Photo essay: Minangkabau pig hunting

Published: Apr 26, 2023

Ben Gleeson

The Minangkabau, or ‘Minang’, people are a notable ethnic group from Indonesia’s West Sumatra province known for their many distinctive traditions. As a primary example, Minang identity proudly combines a devout adherence to Islam with earlier agrarian customs of clan-based matrilineal property inheritance. This unique cultural integration has long been explicitly affirmed by a vibrant indigenous intellectual discourse on local religious, legal, and social matters.

The Minang and their early customs originated in the West Sumatran highland districts of Agam, Tanah Datar, and Lima Puluh Kota before spreading to other parts of West Sumatra and throughout Indonesia. Within these highland areas, extended families traditionally occupy long houses clustered in small villages and cultivate nearby plots of farmland. Rice, the staple food, is grown on terraced hillsides maintained and cultivated for centuries using local traditions adapted to the purpose.

Since irrigation water flows downstream from one property to the next, collective water management and distribution are crucial aspects of customary village organisation. Perhaps because of this, collective approaches to other agricultural issues are also common.

For example, foraging by wild pigs can cause widespread damage in terraced landscapes. Pigs destroy crops, disturb soil, and contaminate water sources with their waste. Worse yet, unchecked damage to terrace walls and water channels could cause erosion and divert irrigation flows, thus threatening collective water management for the entire community. As a result, the Minang have long employed a form of landscape-scale pig management via mass hunts, involving hundreds of participants and their trained pig-hunting dogs.

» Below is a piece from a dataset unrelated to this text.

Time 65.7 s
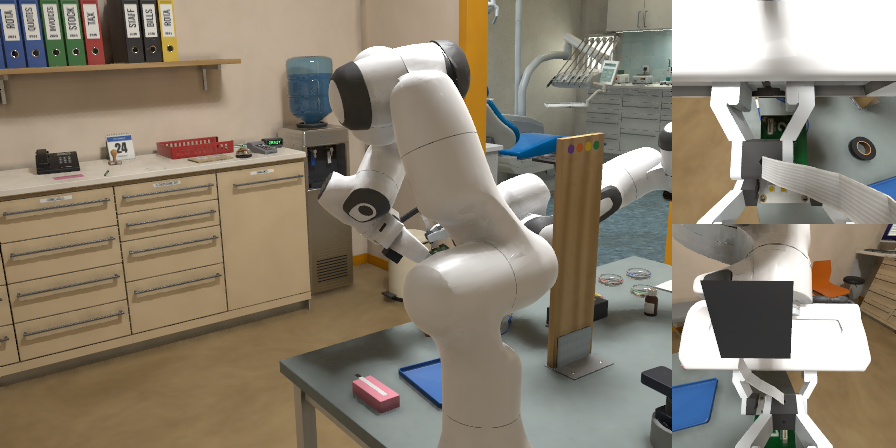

Although Islam considers both pigs and dogs haram (spiritually unclean), killing pigs and keeping dogs for a specific purpose are relatively acceptable. The Minang accept pig hunting as necessary to protect the integrity and productivity of rice terraces, and maintain the prosperity of rural communities that rely on them. Naturally, hunted pigs are never eaten, but hunts serve to suppress wild pig populations and deter them from foraging on cultivated land. Pig hunting with dogs has become an important aspect of rural Minang culture. Minangkabau hunters are recognised for this elsewhere, and are often employed to conduct hunts in other Indonesian provinces.

In West Sumatra, organising committees consider reports of where pigs are numerous before planning hunt locations. Hunts are usually held on Sunday mornings, and hunters often travel significant distances to attend. In villages all over the highlands, hunting dogs can be heard excitedly barking as hunters prepare to leave. The dogs travel on their owner’s motor scooters, often standing in the footwell, or held in makeshift boxes at either side of the rear seat. Hunters with many dogs may transport them in cages on the backs of cars, or in small trucks.

Aside from its agricultural significance, pig hunting is a popular form of recreation. Hunters attend hunts partly to socialise with family and friends. Most make an effort to dress well. This includes wearing traditional printed scarves and conspicuous belt knives. Hawkers also attend these hunts, setting up mobile kitchens and refreshment stalls. As a result, usually-quiet rural areas and secluded tracks are inundated with hundreds of colourfully dressed people, motor scooters, and barking dogs, creating an ephemeral festival in a different location each weekend.

In recent times, pig hunting has been criticised for the apparent cruelty of packs of dogs catching and mauling a terrified wild pig to death. While hunters defend their actions as necessary to protect crops and livelihoods in rural communities, animal rights activists argue alternative control methods should be used. In response to cruelty concerns, the Indonesian government has implemented regulations intended to ensure animal welfare standards. Hunters are required to obtain permits, follow specific practical guidelines, and are discouraged from entering wildlife conservation areas.

Despite these concerns and increasing regulation, pig hunting remains a deeply rooted agrarian tradition in West Sumatra. Minangkabau hunters continue to see it as a necessary means to protect rural livelihoods and maintain quintessential cultural landscapes.

Ben Gleeson (ben.gleeson@anu.edu.au) is a transdisciplinary human ecologist whose research examines the evolution of contemporary human socioecologies. He is completing a PhD at the Australian National University's Fenner School of Environment and Society. He thanks Dr Yasrul Huda and colleagues at UIN Imam Bonjol, Padang, for their generous guidance and support.